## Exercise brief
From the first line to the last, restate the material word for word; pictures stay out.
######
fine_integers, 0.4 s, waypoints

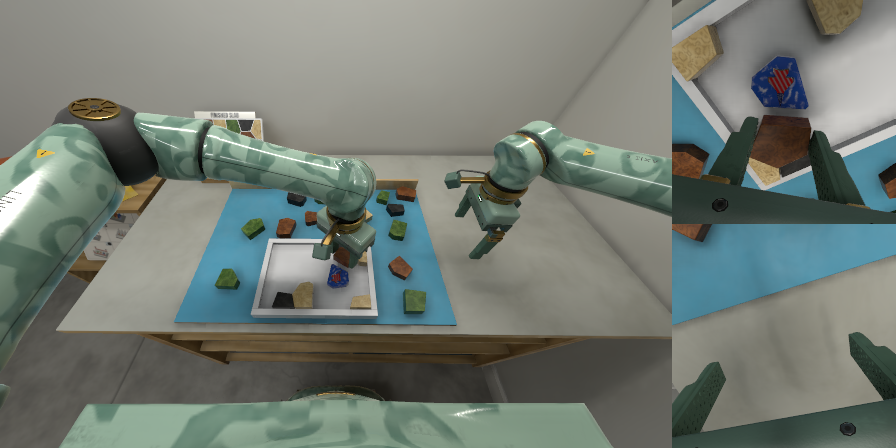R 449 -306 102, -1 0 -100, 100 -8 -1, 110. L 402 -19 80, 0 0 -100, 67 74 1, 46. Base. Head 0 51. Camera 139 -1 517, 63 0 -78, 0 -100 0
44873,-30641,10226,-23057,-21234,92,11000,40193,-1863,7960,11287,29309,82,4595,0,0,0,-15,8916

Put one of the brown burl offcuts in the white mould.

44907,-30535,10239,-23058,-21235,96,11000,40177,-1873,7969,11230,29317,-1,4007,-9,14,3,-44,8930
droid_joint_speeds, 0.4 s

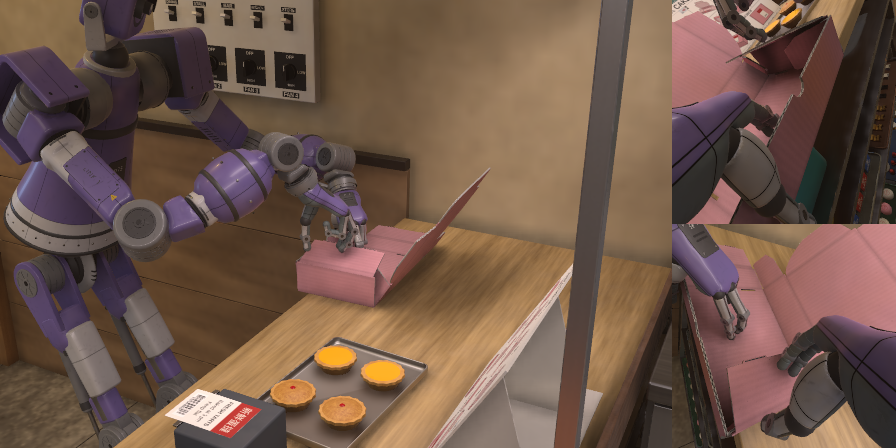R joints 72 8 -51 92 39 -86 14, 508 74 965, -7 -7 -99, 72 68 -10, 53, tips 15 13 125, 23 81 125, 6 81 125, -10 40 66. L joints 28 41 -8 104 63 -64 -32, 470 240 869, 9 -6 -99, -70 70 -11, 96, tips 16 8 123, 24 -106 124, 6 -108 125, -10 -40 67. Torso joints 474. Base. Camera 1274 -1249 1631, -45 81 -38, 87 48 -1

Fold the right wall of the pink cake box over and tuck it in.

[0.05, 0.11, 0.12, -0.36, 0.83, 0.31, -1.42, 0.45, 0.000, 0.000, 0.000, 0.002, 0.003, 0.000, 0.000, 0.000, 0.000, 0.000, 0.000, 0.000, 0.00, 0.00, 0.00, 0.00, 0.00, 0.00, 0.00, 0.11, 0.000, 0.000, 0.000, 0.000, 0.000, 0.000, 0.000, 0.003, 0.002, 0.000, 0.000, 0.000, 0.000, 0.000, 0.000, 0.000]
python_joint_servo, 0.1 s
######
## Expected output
fine_integers, 0.4 s, waypoints

R 449 -306 102, -1 0 -100, 100 -8 -1, 110. L 402 -19 80, 0 0 -100, 67 74 1, 46. Base. Head 0 51. Camera 139 -1 517, 63 0 -78, 0 -100 0
44873,-30641,10226,-23057,-21234,92,11000,40193,-1863,7960,11287,29309,82,4595,0,0,0,-15,8916

Put one of the brown burl offcuts in the white mould.

44907,-30535,10239,-23058,-21235,96,11000,40177,-1873,7969,11230,29317,-1,4007,-9,14,3,-44,8930
droid_joint_speeds, 0.4 s

R joints 72 8 -51 92 39 -86 14, 508 74 965, -7 -7 -99, 72 68 -10, 53, tips 15 13 125, 23 81 125, 6 81 125, -10 40 66. L joints 28 41 -8 104 63 -64 -32, 470 240 869, 9 -6 -99, -70 70 -11, 96, tips 16 8 123, 24 -106 124, 6 -108 125, -10 -40 67. Torso joints 474. Base. Camera 1274 -1249 1631, -45 81 -38, 87 48 -1

Fold the right wall of the pink cake box over and tuck it in.

[0.05, 0.11, 0.12, -0.36, 0.83, 0.31, -1.42, 0.45, 0.000, 0.000, 0.000, 0.002, 0.003, 0.000, 0.000, 0.000, 0.000, 0.000, 0.000, 0.000, 0.00, 0.00, 0.00, 0.00, 0.00, 0.00, 0.00, 0.11, 0.000, 0.000, 0.000, 0.000, 0.000, 0.000, 0.000, 0.003, 0.002, 0.000, 0.000, 0.000, 0.000, 0.000, 0.000, 0.000]
python_joint_servo, 0.1 s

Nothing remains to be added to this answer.